Lessons From Building an AI Storybook App

May 1, 2024

The notion of building the StoryTime app came to me after using ChatGPT to generate stories for my two sons (4 and 3). Rather than input an elaborate prompt each and every time, I threw together an interface to let me pick an age group and a topic, then generate a story with a single click. As a secondary goal of building the app, I wanted very much to improve my skills with prompt engineering, and learn as much as I can about AI-related tools. This article will talk about some of my learnings.

Tools Used

The current iteration of the app is built on:

Next.js
Prisma ORM
OpenAI
Stability.ai
The Vercel AI SDK

Lessons Learned

No consistent characters

Dall-E and Stable Diffusion are great at generating a single, hi-res image based on a text prompt.

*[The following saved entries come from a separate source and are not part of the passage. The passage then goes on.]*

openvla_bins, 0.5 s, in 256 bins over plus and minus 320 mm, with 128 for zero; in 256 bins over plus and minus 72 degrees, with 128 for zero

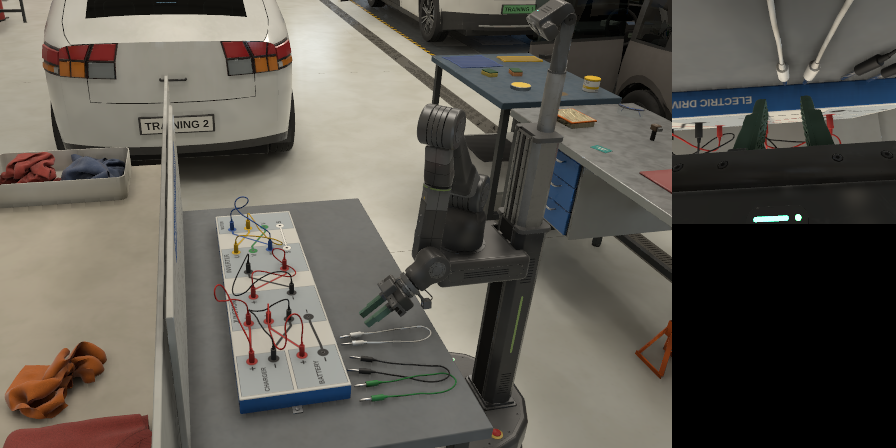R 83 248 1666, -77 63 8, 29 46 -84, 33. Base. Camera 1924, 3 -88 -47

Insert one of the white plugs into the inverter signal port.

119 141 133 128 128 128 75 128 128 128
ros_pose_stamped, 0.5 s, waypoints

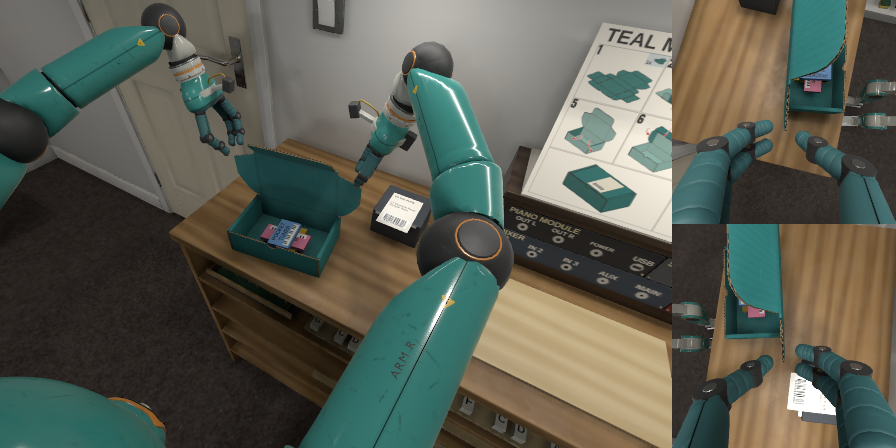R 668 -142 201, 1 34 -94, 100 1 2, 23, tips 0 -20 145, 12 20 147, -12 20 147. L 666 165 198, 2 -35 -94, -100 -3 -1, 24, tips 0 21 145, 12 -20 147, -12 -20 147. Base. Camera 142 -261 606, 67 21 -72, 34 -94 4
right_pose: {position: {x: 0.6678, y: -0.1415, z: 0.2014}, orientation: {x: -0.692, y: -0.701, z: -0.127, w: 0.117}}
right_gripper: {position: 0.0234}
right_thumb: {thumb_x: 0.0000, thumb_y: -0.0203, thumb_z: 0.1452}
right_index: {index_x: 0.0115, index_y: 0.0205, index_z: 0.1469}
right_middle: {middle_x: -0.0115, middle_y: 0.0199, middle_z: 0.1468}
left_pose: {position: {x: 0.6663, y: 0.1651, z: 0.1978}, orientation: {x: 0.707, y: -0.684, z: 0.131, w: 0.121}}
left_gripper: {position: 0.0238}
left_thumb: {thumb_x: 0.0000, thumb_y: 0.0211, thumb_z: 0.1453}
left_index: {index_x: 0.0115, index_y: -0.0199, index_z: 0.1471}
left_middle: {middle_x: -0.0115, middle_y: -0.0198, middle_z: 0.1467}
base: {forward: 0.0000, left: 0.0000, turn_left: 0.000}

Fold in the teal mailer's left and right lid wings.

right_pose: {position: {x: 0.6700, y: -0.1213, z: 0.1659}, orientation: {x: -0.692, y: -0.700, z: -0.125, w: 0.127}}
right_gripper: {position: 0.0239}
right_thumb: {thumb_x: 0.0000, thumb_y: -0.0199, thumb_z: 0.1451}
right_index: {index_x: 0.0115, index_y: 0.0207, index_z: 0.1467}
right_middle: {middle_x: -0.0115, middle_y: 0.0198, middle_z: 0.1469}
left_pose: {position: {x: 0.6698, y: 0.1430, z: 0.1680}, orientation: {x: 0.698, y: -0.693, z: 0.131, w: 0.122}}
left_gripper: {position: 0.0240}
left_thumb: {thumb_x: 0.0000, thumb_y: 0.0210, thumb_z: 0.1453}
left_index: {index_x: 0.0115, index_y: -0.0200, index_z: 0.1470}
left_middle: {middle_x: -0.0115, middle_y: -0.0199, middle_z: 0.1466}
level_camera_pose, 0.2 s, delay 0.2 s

But ask either of them to generate a red-speckled fish in a bowl and a red-speckled fish in the ocean, and you'll get two very different fish even with the same prompt. Getting consistent character imagery is very tricky with the current state of AI APIs; so for now I$#39;m only generating a single image.

Varying rate limits and pricing

I initially was generating images with the OpenAI API (which uses Dall-E, their text-to-image model), and getting very nice cartoon-like images quite easily. I quickly ran into rate limits though, and I realized after looking it up that it can only handle five images per minute (!) - not ideal for an app that more than one person is using!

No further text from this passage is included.